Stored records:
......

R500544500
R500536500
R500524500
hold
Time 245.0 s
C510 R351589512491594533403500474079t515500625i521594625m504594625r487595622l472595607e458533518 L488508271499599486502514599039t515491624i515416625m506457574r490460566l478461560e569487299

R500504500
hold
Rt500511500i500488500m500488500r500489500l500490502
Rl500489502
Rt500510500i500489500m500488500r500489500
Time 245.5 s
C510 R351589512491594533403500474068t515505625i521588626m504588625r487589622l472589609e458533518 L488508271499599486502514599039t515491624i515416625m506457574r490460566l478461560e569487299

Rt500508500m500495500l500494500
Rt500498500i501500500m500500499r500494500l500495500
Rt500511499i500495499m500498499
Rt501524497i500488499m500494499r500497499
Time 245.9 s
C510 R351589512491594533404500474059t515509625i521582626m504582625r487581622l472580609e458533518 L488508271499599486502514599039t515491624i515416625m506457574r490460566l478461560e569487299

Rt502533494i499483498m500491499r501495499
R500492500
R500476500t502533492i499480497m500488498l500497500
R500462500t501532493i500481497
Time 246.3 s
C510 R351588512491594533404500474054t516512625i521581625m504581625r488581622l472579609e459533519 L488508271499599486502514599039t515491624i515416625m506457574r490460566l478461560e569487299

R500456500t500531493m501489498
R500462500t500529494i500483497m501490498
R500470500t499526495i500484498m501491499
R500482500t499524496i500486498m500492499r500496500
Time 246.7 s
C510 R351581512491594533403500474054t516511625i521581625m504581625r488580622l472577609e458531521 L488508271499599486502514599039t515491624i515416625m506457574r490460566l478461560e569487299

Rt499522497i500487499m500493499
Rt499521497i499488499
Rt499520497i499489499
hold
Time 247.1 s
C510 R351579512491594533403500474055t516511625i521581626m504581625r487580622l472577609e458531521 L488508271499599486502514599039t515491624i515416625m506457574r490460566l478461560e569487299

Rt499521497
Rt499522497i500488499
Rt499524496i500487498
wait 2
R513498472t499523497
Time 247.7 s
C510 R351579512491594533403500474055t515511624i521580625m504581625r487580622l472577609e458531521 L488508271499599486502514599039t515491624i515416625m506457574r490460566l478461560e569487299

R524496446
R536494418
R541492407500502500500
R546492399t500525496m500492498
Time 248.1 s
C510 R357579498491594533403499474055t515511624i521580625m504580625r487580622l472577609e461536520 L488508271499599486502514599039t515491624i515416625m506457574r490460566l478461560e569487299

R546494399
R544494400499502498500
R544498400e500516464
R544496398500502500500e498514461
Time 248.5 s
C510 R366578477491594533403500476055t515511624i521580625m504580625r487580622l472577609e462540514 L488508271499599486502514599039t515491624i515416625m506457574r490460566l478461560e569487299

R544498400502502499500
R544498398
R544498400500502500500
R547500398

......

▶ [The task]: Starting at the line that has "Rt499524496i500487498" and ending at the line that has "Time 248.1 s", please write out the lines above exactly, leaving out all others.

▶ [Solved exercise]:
Rt499524496i500487498
wait 2
R513498472t499523497
Time 247.7 s
C510 R351579512491594533403500474055t515511624i521580625m504581625r487580622l472577609e458531521 L488508271499599486502514599039t515491624i515416625m506457574r490460566l478461560e569487299

R524496446
R536494418
R541492407500502500500
R546492399t500525496m500492498
Time 248.1 s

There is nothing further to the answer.